Thai Canadians

Total population
- 22,270 (by ancestry, 2021 Census)

Regions with significant populations
- Ontario: 12,970
- British Columbia: 11,870
- Alberta: 2,000
- Quebec: 1,000
- Manitoba: 610

Languages
- Canadian English · Quebec French · Thai

Religion
- Theravada Buddhism, Christianity

Related ethnic groups
- Thai people, Laotian Canadians, Cambodian Canadians, Malaysian Canadians, Thai Americans

= Thai Canadians =

Thai Canadians are Canadian citizens who trace their ancestry to Thailand or Thai citizens who trace their ancestry to Canada.

==Migration history==
Migration from Thailand to Canada has gradually increased since the 1950s, when a few Thai students first came to study at Canadian universities. Migration has since continued at a slow pace, with a brief increase after the 1997 financial crisis in Thailand, which resulted in more Thais looking for work and educational opportunities overseas. Thai immigrants who choose to remain in Canada have generally immigrated to study, to take up a business, or to marry a Canadian. Many of them claim that they did not originally intend to stay in Canada. According to the 1991 census, there were 5,820 immigrants born in Thailand; 2,900 whose first language spoken at home was the Thai language; and 2,770 who claimed that they were of Thai ethnic origin. The larger figure for immigrants is explained by the fact that a certain number are likely ethnic Chinese and perhaps Lao from Thailand. Thai couples and small groups have settled primarily in Toronto, Vancouver, Calgary, and Montreal.

While most Thai Canadians are professionals, students, or have married Canadian men, there are occasional instances of young women entering the country as artists and entertainers, or as visitors who become afterward bonafide Canadians by marrying or contributing to the culture in one way or another. Some are bilingual and, like many immigrants, speak their adopted language more clearly than some natives.

Some Thais in Canada work in the restaurant industry and Thai cuisine, known for its balance between sweet, sour, salty and spicy flavours, and for its use of fresh herbs, coconut milk and galangal root. This cuisine has become popular in Canada, particularly in urban areas. One notable example of a Thai in this industry is internationally acclaimed chef Sasi Meechai-Lim, who resides in Toronto, where she has opened several restaurants.

==Employment==
Thai immigrants to Canada are primarily well-educated professionals working as bankers, dentists, doctors, nurses, computer technicians and engineers. Many of them opened businesses such as Thai restaurants or Muay Thai gyms, which have become popular in Canada. Generally, they have been economically successful in Canada and have contributed to the Canadian economy.

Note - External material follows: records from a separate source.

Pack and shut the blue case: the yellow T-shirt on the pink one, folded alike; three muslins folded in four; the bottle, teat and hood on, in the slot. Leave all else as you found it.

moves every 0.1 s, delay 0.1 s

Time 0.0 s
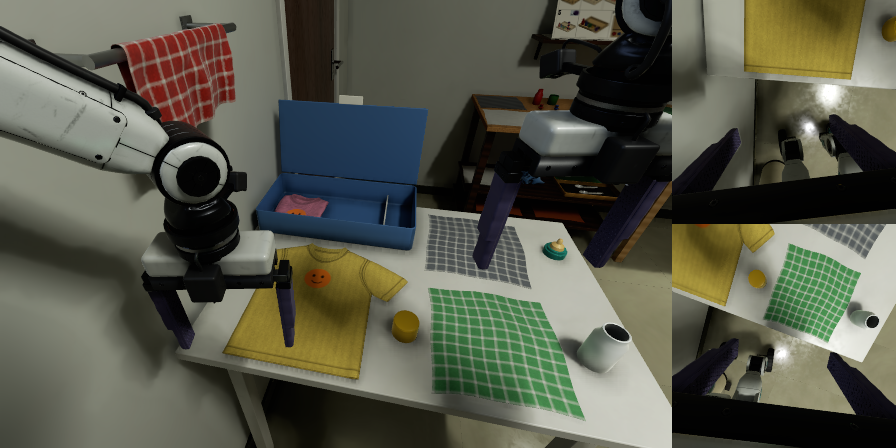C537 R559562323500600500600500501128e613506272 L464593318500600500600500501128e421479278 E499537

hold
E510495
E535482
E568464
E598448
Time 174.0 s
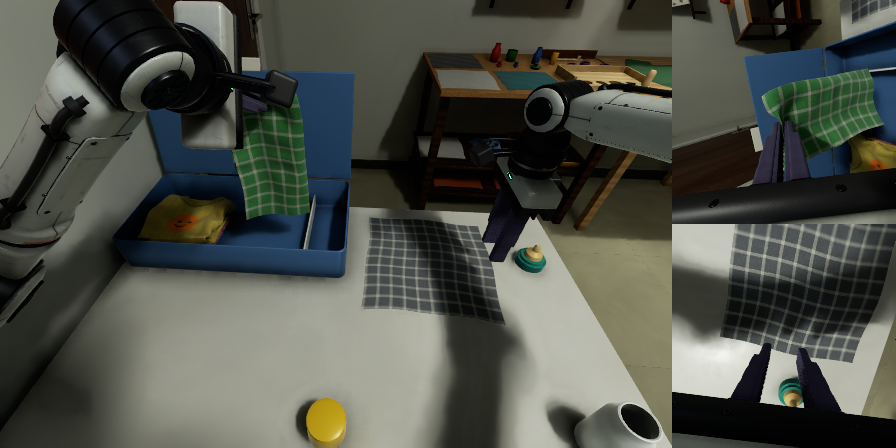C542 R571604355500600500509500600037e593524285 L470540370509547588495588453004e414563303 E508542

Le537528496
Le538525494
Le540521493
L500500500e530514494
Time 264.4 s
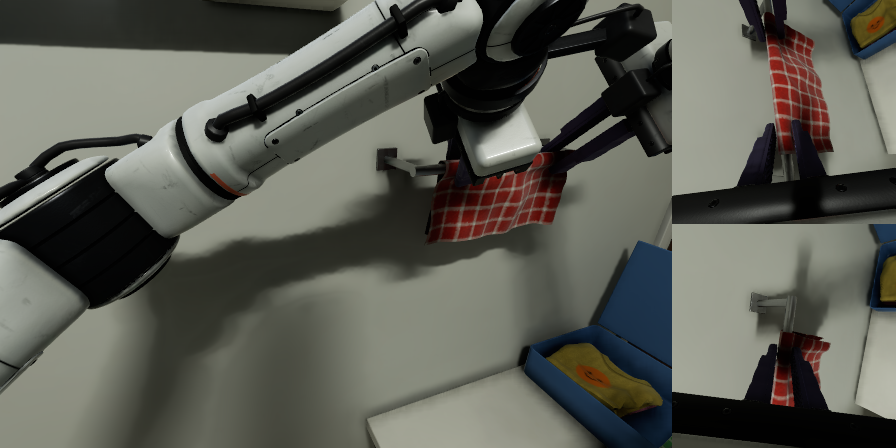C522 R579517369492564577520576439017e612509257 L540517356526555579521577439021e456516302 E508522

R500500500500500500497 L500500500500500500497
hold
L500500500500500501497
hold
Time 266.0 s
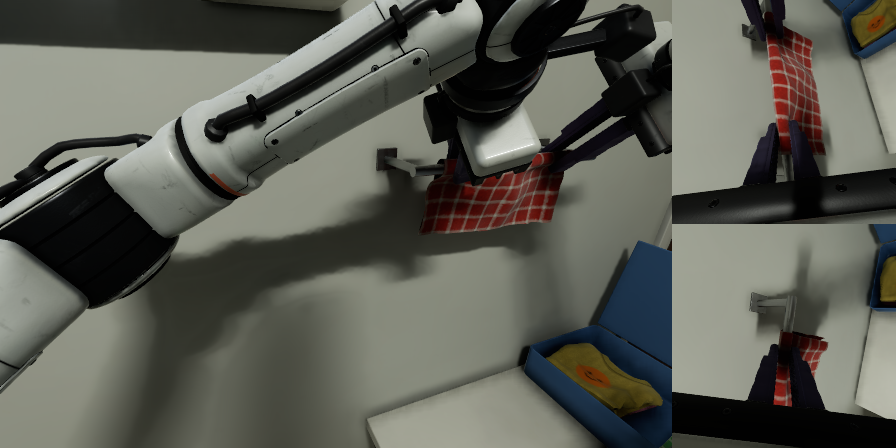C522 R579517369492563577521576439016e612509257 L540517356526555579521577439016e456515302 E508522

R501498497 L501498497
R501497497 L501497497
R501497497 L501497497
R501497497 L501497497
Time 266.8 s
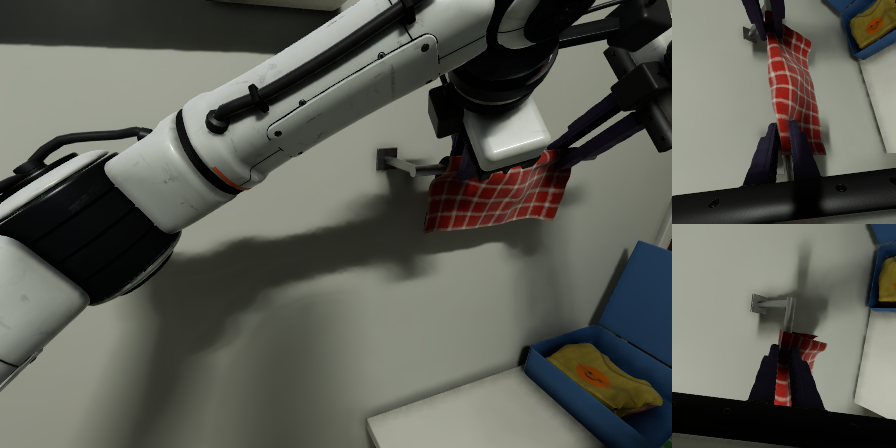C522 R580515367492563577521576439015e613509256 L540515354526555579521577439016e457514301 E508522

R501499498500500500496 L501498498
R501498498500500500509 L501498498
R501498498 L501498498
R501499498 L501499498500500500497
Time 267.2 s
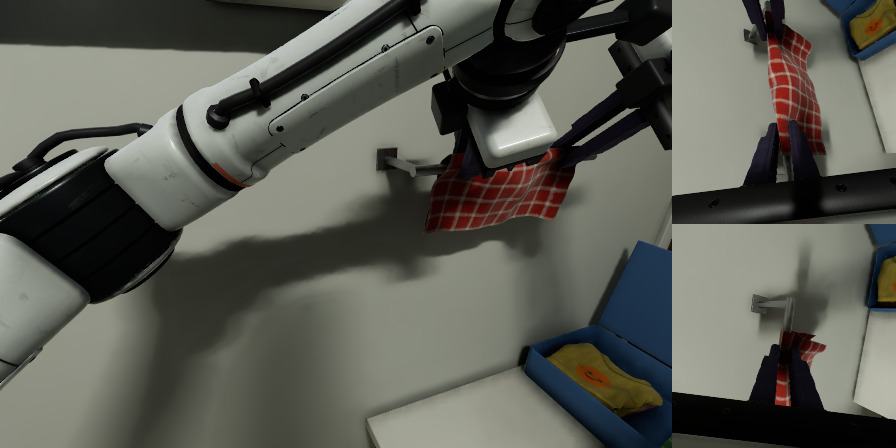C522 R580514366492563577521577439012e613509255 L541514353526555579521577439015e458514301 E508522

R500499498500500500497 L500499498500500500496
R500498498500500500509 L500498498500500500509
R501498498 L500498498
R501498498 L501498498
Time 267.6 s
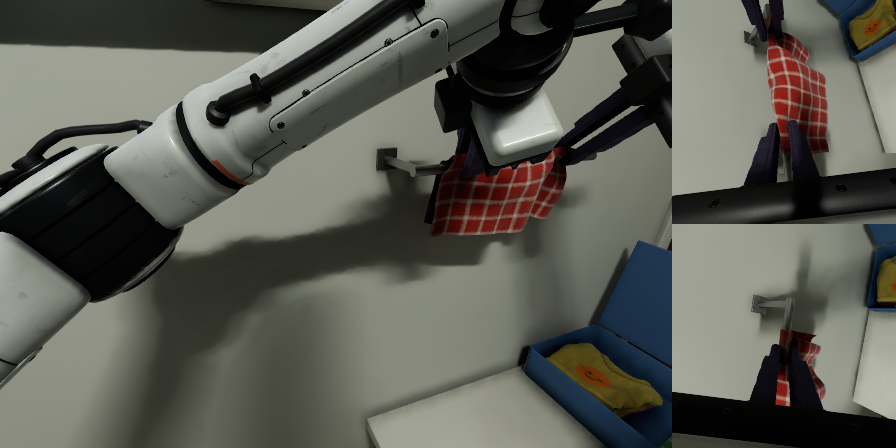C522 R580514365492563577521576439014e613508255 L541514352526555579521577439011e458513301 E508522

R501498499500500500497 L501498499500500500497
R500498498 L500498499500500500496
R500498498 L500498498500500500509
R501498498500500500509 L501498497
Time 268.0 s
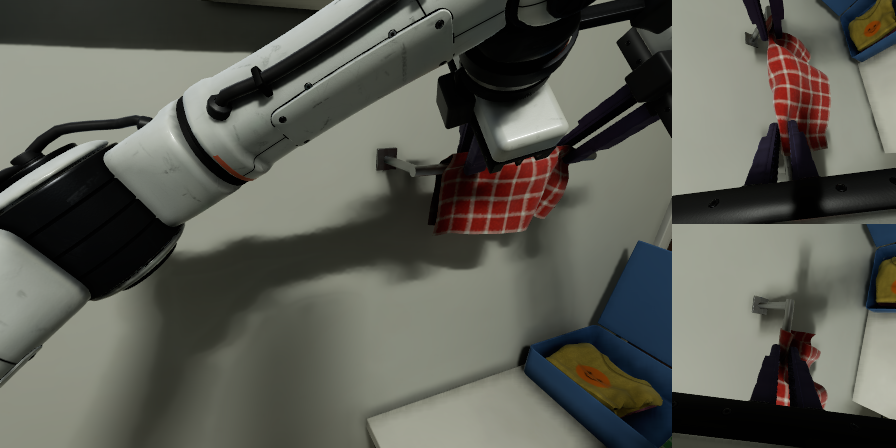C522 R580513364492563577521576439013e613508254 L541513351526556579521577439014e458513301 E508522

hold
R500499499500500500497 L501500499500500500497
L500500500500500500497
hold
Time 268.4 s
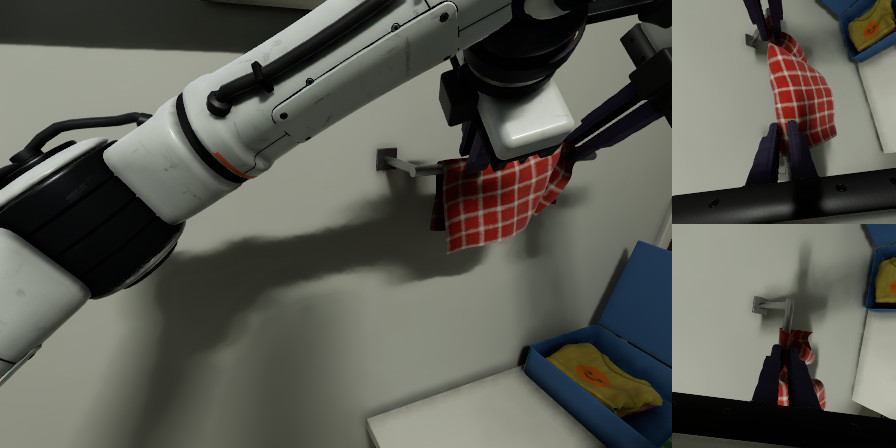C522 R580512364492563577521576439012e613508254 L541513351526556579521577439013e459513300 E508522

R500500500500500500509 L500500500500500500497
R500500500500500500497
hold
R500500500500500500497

In recent years, some Thais have come to Canada as live-in caregivers. Despite having positive bilateral relations, the Canadian Government discontinued its Work Experience Program (now known as the International Experience Canada program) to Thais. Work and study permits, as well as temporary resident visas, are seldom issued to Thai nationals from the Canadian embassy based in Thailand. A very small number of Thai nationals have become permanent residents and settled in Canada.

==Organizations==
The Thai Community Association of British Columbia, formed in 1986, is officially registered as a community organization. It sponsors a variety of events, offers Thai language classes when there is a need, and produces newsletters in Thai at irregular intervals. The Friends of Thailand, formed in 1988, is open to interested non-Thai Canadians, although its members also include many Thai with Canadian spouses. Its goal is to help Canadians understand and appreciate Thai culture.

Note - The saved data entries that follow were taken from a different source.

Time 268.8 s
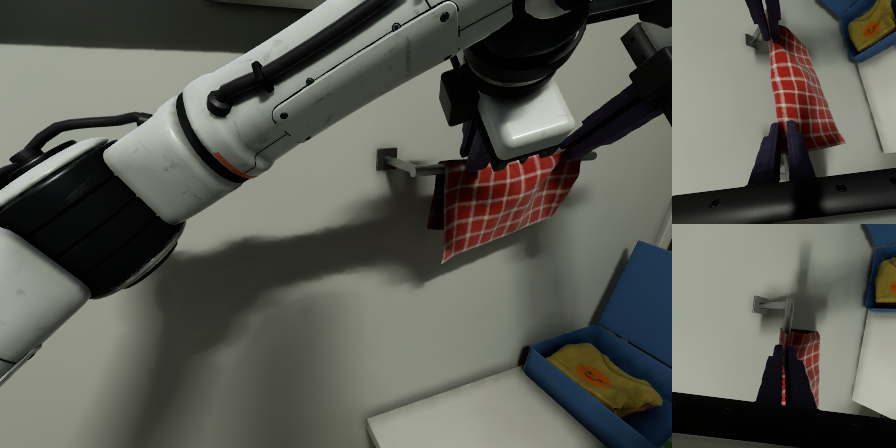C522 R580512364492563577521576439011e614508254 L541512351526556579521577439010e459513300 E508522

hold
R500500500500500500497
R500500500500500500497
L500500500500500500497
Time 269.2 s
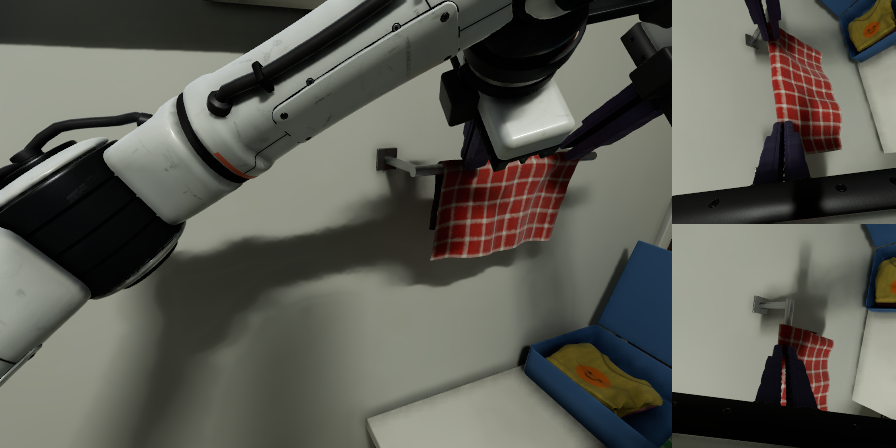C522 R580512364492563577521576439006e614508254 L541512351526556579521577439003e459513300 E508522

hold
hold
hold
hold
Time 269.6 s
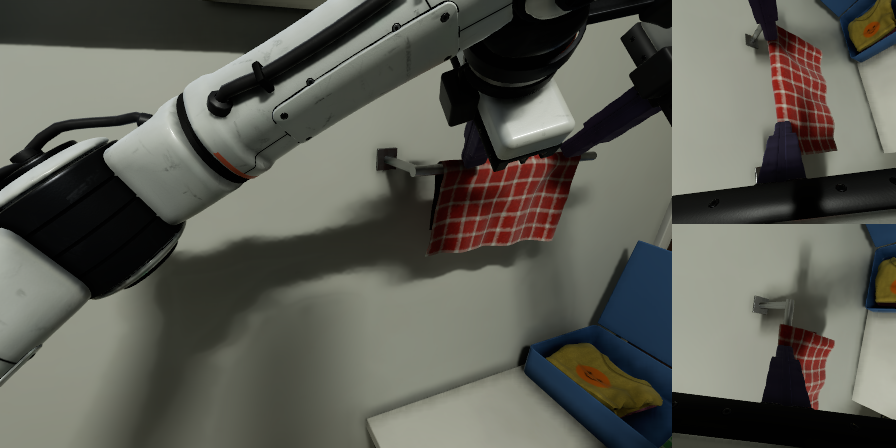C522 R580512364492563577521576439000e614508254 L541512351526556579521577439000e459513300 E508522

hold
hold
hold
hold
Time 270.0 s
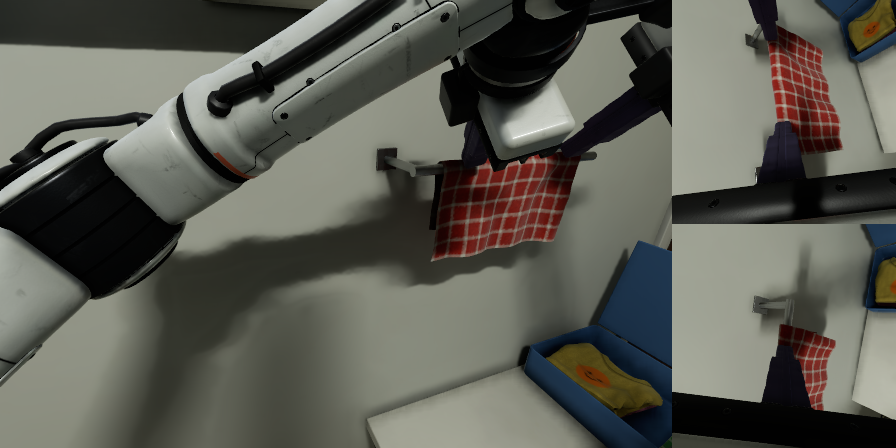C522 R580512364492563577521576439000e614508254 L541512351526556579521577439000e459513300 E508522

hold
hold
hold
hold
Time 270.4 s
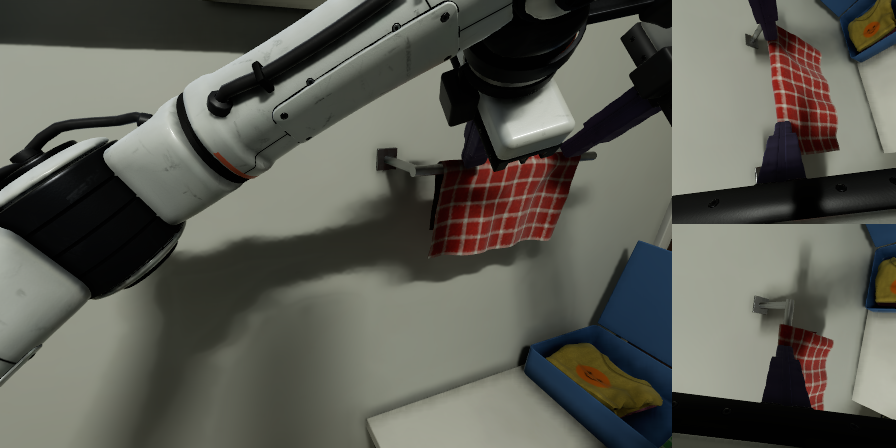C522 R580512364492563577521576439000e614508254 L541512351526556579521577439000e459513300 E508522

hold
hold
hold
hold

In Toronto, about ten families formed the Thai Association of Canada in 1983, but they soon reduced their mandate to Ontario. The group organizes social events, such as summer picnics and New Year's parties, and arranges for Thai language classes.

Thai Buddhist Association, which has been meeting informally for many years, has been dedicated to maintaining the Thai Buddhist tradition in Canada. In 1992, a Christian church in East Vancouver was converted to be Vancouver's first Thai temple, founded by the senior monk Luang Phor Viriyang Sirintharo. In 1993, a building on the outskirts of Toronto was purchased and dedicated to become the second Thai Buddhist Yanviriya temple. In 2013, there were six Thai Buddhist temples, two Buddhist monasteries, and two meditation societies across Canada. These have become important for Thai-Canadians for religious and cultural practices, building community, and maintaining cultural identity.

==Notable Thai Canadians==
- Amanda Obdam – Thai model and beauty pageant titleholder who was crowned Miss Universe Thailand 2020.
- Ann Evans – Canadian Television & Film producer, TV personality, actress and entrepreneur.
- David Usher – British-born Canadian singer-songwriter.
- Marline Yan – Canadian actress and singer.
- Paweensuda Drouin – Thai model, television host, DJ, and beauty pageant titleholder, who was crowned Miss Universe Thailand 2019.
- Pailin Chongchitnan – YouTuber, Chef, TV Show host.
- Nach Dudsdeemaytha – Canadian Film producer and editor, who produced Mongrels (2024).
- Krit Komkrichwarakool – Thai-Canadian writer and director.